Clap Clap Clap. Applause. You normally hear this at the end of a live performance or on television, but the last week I have been on a wonderful Holiday where some fantastically bloggable things happened, including hearing this in unusual places. Last year I blogged about Brits and queuing, my alarmist inability to survive the sun, and Hazel’s encounter with a mouthless bird. This year, there will be three posts again. And this one is about clapping.

Here is a little story. I walked out of my parents house at 11.42am and at 11.43 walk past a bus stop. At 11.47am I will approach a main road and have to gamble crossing it on a corner. At 11.56am I will stop at a cash machine and rapidly press buttons to try and get the PIN entry to speed up those little precious seconds I have. After I gather my money I rush across a proper main road before briskly walking to catch a train at 12.03pm. Once on the train, at 12.09pm the conductor asked me for my ticket, where upon I present my tenner, and a minute later at 12.10pm I have my ticket.

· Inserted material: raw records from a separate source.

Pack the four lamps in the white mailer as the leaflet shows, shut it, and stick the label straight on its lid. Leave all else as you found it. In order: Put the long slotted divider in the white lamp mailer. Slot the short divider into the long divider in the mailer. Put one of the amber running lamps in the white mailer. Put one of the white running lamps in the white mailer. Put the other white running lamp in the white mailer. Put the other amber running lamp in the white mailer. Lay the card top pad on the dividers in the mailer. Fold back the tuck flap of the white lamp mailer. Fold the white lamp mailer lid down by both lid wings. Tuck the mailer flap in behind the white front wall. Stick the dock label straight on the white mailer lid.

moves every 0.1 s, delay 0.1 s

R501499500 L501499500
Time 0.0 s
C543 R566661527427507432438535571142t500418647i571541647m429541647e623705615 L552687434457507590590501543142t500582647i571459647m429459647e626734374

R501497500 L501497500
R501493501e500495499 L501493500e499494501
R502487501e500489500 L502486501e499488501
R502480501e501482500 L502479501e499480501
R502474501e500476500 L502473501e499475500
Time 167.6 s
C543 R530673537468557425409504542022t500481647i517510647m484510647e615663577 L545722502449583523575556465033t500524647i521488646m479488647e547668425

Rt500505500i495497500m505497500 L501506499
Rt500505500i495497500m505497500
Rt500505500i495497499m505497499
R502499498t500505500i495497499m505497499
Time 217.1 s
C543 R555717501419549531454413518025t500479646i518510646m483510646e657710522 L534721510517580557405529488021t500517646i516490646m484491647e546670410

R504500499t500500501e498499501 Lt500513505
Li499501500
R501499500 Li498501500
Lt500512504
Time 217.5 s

At 12.14pm the train arrives at its destination, I wait till it stops, collect my things, and I walk off.

Nothing out the ordinary happened. I did everything correct. The conductor did everything correct. The train driver did everything correct. Nothing was difficult, nothing was hard, and if anything, it was rudimentary.

So why do people clap when a plane lands? It despairs me when seconds after the plane has bouncily landed that a rousing and embarrassing round of applause kicks up applauding the Pilot for getting us back to ground safely. I can understand applauding if it was me who had piloted 99thousand tonnes of aircraft and fat Glaswegian to the other side of Europe, but someone who has spent years and is paid thousands of pounds to do so day in day out is given special thanks?

You don’t applaud a bus driver, but he has umpteen cars to avoid, people to worry about, time keeping to keep. If you are late by a couple of minutes on a bus you are ready to kick the driver’s head in but my flight was on the approach to 20 hours delayed we still gave the pilot a big “THANKS”.

You don’t applaud a barman after he delivers you drinks to your table. If anything you should applaud the Police, Fire Brigade or Ambulance service as they are in real danger. What are the chances of a plane going down? 1 in 11 million. That is close to winning the lottery.

All I wish is that those who clap the pilot (trained, rested, free of stress behind a couple of inches thick of door which is lock, well paid) should also clap bin men, car mechanics, Process Engineers.